Он говорил отрывисто, небрежно, как бы кидая слова, желая показать, что привычен, как равный, вести беседу с людьми образованными, потому как и сам не лыком шит и повидал-таки кое-что на белом свете. Сигизмунд с любопытством присматривался к нему и тот, видимо, заметив это, стал вести себя еще более развязно, развалился, закинув ногу за ногу, сидел, поплевывая, попыхивая сигареткой. Дурными голосами жалобно, дико ревели телята, разбредясь по территории оздоровительной базы, безнаказанно топча настурции.
– Не боитесь, что телята разбредутся? – осторожно намекнул Сигизмунд.
– Кляп с ними, с телятами! – презрительно сплюнул пастух. – Вот, камрад, – горько усмехнулся он, как-то по-особенному, щелчком, ловко отшвыривая окурок сигареты, – вот, камрад, как она, жизня-то, человека хомутае… Взять бы хоть меня такого-то: командные посты занимал, не простой все ж таки человек, с полировкой, а вот – за телятами запрягли ходить… скажи, а?
– Да, – сочувственно согласился Сигизмунд. – Бывает…
– Что за роман? – раскрывая на титуле книгу, которую читал Сигизмунд, спросил пастух.
Он, видимо, не желал вдаваться в подробности своего бедственного положения и неожиданно повернул разговор на другое.
– А, Наполеон! – прочел он. – Знаю, проходил в шикаэ́ме… Чтой-то толста больно?
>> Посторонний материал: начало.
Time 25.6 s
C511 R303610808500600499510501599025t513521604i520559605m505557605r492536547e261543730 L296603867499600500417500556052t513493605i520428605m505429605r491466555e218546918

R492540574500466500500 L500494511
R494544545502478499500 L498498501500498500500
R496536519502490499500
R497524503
А-ка-де-мик Та́р-ле… Ну, раз академик, – он засмеялся с хрипотцой, закашлялся, покрутил головой, – раз академик, то – держись! Напишет чего было и чего не было…
– То есть – как? – удивился Сигизмунд такому решительному заключению.
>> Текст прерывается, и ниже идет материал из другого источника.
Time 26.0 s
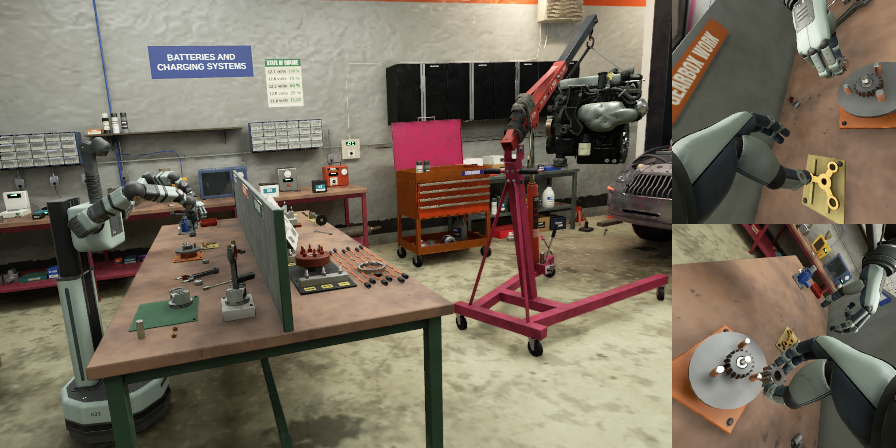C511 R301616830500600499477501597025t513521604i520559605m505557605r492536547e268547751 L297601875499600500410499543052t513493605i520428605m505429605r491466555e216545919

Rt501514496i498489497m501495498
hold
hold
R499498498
– А так, за все просто! Дело давнее, кто его проверять будет?
– Ну, кто, кто! – пожал плечами Сигизмунд. – Прежде чем печатать книгу, ее редактор проверяет, ученые, профессора…
– Э! – отмахнулся пастух. – Знаем мы… Там у них – дай только вот это, – он потер друг о друга сложенные щепотью пальцы, – чего хошь напечатают!
Он сказал все это так уверенно, с такой категоричностью, словно самым привычным делом в его жизни было писать книжки и давать взятки придирчивым ученым и профессорам.
– Ну, да хрен с ними, с академиками, нам с ними детей не кстить… Как у вас, тихо тут, ничего? – он опять переводил разговор на новое. – Никаких происшествиев за истекшую ночь не было́?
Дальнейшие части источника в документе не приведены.